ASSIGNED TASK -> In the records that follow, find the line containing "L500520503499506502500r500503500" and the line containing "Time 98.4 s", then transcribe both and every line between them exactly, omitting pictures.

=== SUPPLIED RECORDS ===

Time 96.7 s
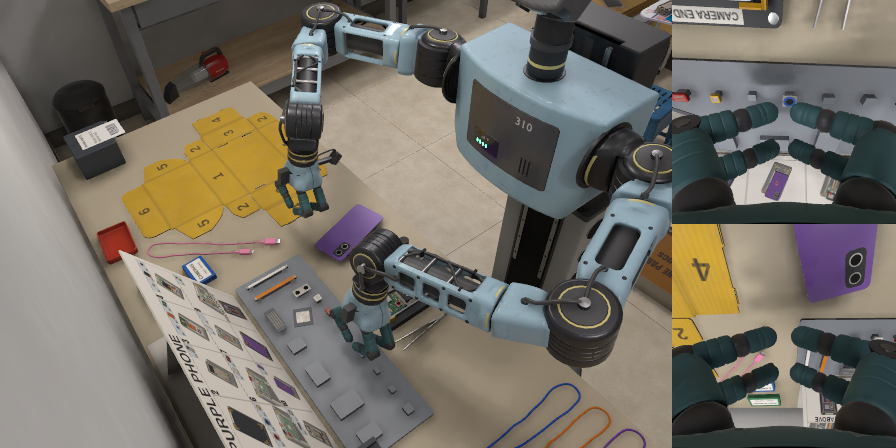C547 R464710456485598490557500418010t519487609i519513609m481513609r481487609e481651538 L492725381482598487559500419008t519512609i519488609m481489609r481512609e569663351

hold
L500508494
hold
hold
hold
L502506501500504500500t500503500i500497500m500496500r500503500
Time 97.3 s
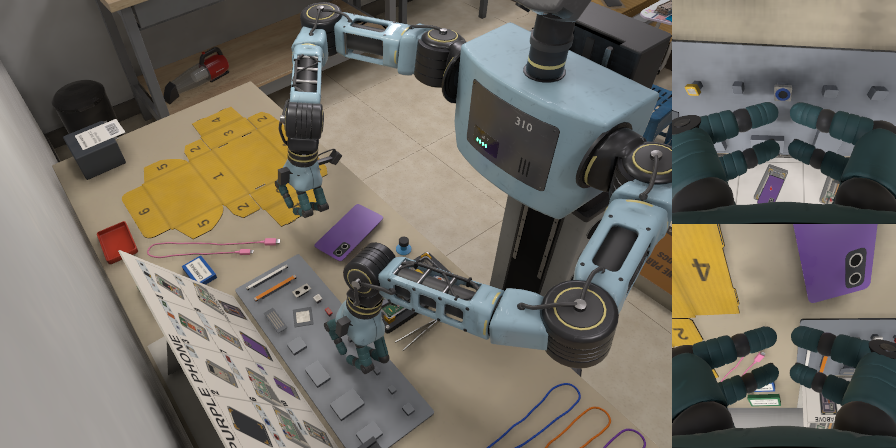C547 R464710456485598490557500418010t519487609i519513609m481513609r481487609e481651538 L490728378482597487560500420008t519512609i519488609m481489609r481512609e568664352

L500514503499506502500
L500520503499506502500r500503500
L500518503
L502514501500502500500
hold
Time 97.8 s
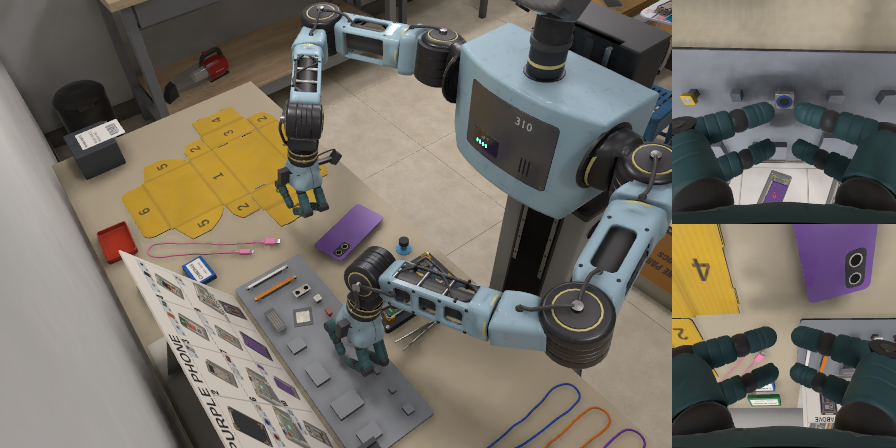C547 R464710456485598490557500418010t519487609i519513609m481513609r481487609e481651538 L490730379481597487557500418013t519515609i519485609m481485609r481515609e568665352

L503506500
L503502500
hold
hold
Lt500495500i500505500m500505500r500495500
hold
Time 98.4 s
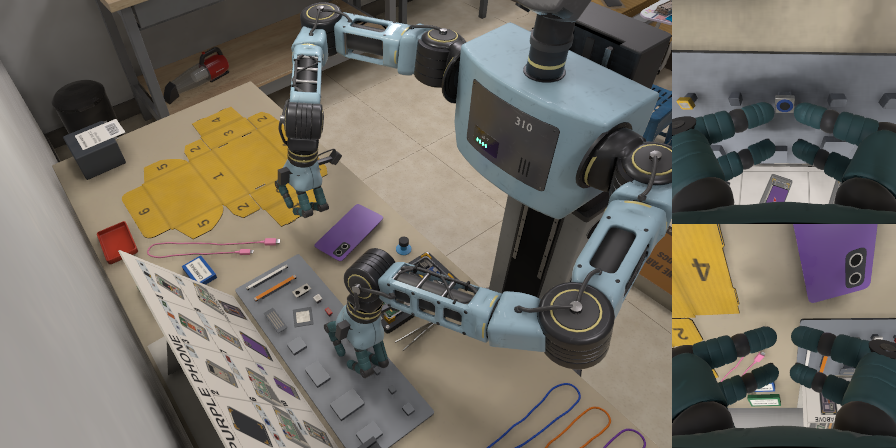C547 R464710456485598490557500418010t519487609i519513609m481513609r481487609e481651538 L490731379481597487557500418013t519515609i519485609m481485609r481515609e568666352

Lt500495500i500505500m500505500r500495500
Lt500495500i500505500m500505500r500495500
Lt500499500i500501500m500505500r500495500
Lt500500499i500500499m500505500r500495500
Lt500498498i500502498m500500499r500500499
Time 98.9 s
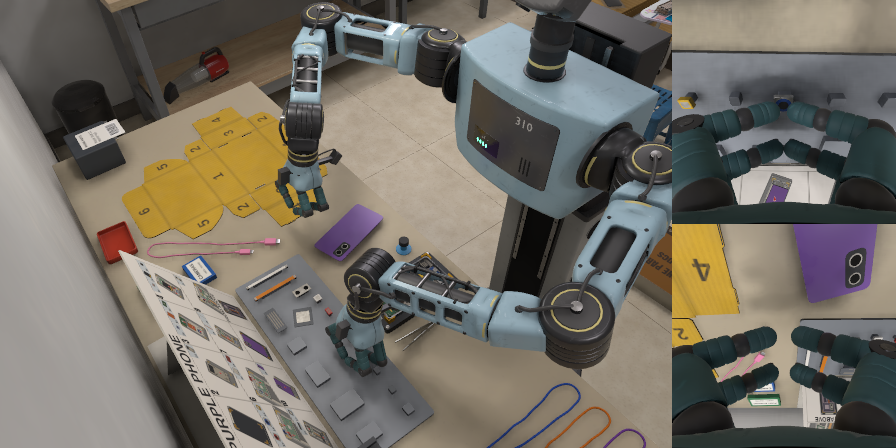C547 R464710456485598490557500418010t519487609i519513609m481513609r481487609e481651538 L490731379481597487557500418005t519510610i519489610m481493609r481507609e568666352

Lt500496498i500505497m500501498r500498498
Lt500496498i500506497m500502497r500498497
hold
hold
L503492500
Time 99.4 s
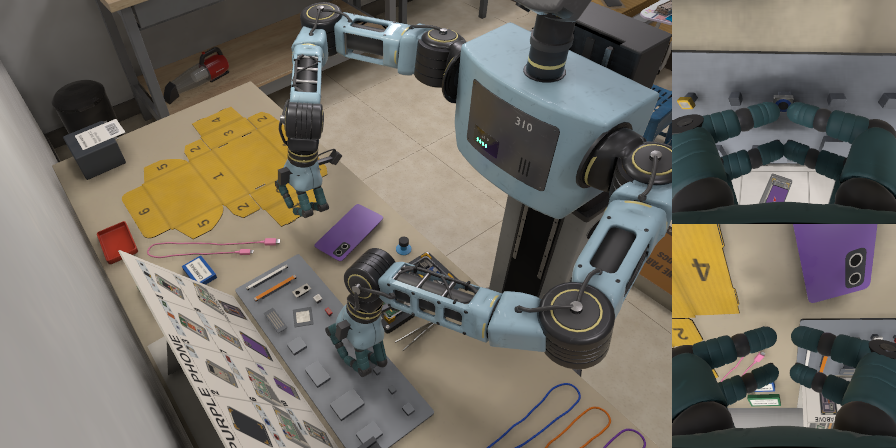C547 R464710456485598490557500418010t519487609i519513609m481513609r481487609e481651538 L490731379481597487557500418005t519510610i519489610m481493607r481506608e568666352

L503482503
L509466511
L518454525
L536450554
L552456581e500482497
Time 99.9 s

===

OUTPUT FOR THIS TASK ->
L500520503499506502500r500503500
L500518503
L502514501500502500500
hold
Time 97.8 s
C547 R464710456485598490557500418010t519487609i519513609m481513609r481487609e481651538 L490730379481597487557500418013t519515609i519485609m481485609r481515609e568665352

L503506500
L503502500
hold
hold
Lt500495500i500505500m500505500r500495500
hold
Time 98.4 s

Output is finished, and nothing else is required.